- Born: 1364/1365/1366/1367
- Died: After 1384
- Spouse: Niu Cheng
- Father: Hongwu Emperor

Chinese name
- Traditional Chinese: 崇寧公主
- Simplified Chinese: 崇宁公主

Standard Mandarin
- Hanyu Pinyin: Chóngníng Gōngzhǔ

= Princess Chongning =

Princess Chongning (崇寧公主, 1364/1365/1366/1367 – after 1384), personal name unknown, was a princess of the Ming dynasty. She was the third daughter of Hongwu Emperor and Her mother’s identity remains unrecorded.

In November 9, 1384, she was formally conferred the title Princess Chongning and married to Niu Cheng. Shortly after their union, Niu Cheng was convicted of a crime and sentenced to military exile at Jinchi Garrison in Yunnan. The princess chose to accompany him on the journey but passed away on the route.

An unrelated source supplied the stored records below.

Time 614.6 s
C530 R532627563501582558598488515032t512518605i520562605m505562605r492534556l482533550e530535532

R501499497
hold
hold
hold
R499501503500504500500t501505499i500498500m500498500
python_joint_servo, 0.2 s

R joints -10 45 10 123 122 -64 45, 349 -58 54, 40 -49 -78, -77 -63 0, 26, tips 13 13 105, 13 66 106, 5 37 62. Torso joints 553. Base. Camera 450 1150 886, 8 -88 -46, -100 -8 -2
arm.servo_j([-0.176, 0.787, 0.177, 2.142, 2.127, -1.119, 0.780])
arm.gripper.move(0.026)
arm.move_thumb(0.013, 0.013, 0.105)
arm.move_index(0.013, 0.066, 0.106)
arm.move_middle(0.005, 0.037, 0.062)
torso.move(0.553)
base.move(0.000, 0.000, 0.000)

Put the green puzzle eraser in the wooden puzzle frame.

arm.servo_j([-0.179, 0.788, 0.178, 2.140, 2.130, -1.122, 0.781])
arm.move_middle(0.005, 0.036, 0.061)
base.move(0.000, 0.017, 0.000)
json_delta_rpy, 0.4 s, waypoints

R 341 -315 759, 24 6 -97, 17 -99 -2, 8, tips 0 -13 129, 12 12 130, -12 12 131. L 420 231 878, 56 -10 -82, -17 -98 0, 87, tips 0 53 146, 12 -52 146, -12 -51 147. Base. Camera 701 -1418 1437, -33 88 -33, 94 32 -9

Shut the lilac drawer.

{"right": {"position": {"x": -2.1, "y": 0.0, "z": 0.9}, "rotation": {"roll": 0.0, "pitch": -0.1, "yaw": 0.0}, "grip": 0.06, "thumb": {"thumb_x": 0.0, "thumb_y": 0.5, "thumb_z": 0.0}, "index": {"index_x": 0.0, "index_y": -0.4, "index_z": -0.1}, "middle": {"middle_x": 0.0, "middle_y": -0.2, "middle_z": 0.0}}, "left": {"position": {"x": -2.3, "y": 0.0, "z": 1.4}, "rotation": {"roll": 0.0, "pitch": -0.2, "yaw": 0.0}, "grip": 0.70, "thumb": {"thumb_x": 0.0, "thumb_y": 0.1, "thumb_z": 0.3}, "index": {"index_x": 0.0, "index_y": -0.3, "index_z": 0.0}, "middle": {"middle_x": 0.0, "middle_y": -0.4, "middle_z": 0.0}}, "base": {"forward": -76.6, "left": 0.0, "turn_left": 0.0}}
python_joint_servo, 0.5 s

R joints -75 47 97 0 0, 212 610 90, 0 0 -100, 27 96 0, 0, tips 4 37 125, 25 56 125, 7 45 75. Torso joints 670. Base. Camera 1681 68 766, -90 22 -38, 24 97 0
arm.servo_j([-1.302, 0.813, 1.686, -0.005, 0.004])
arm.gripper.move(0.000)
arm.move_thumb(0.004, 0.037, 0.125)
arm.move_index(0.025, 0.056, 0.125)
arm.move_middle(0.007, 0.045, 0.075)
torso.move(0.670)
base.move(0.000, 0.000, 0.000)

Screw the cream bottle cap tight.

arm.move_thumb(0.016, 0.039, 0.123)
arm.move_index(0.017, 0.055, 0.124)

Upon receiving word of her death, Hongwu Emperor ordered Niu Cheng to be sent to Jinchiwei for execution.

== Life ==
Princess Chongning's birth year is not unknown, but based on the birth year of Princess Ningguo (1364) and Princess Huaiqing (1367), the sixth daughter of the Hongwu Emperor, there are only four years in which the princess could have been born, which are 1364,1365,1366, and 1367. During the 1360s, Zhu Yuanzhang, based in Nanjing, emerged as the principal leader of the Red Turban Rebellion, an uprising aimed at overthrowing the Mongol-led Yuan dynasty and restoring Han Chinese sovereignty. Through a series of military campaigns, he secured key territories, dismantled Yuan garrisons, and united various rebel factions under his command. In 1368, he became the founding emperor of the Ming dynasty and ascended the throne as its first emperor.

In late 1384, on the ninth day of the eleventh lunar month, the emperor bestowed upon her the title “Princess Chongning” and arranged her marriage to the commander-in-chief Niu Cheng. but he was exiled for after being convicted of an unknown crime to Yunnan, the princess was not required to go but she chose to follow her husband but died on the way, when the Hongwu Emperor heard of her death he ordered Niu Cheng to be executed.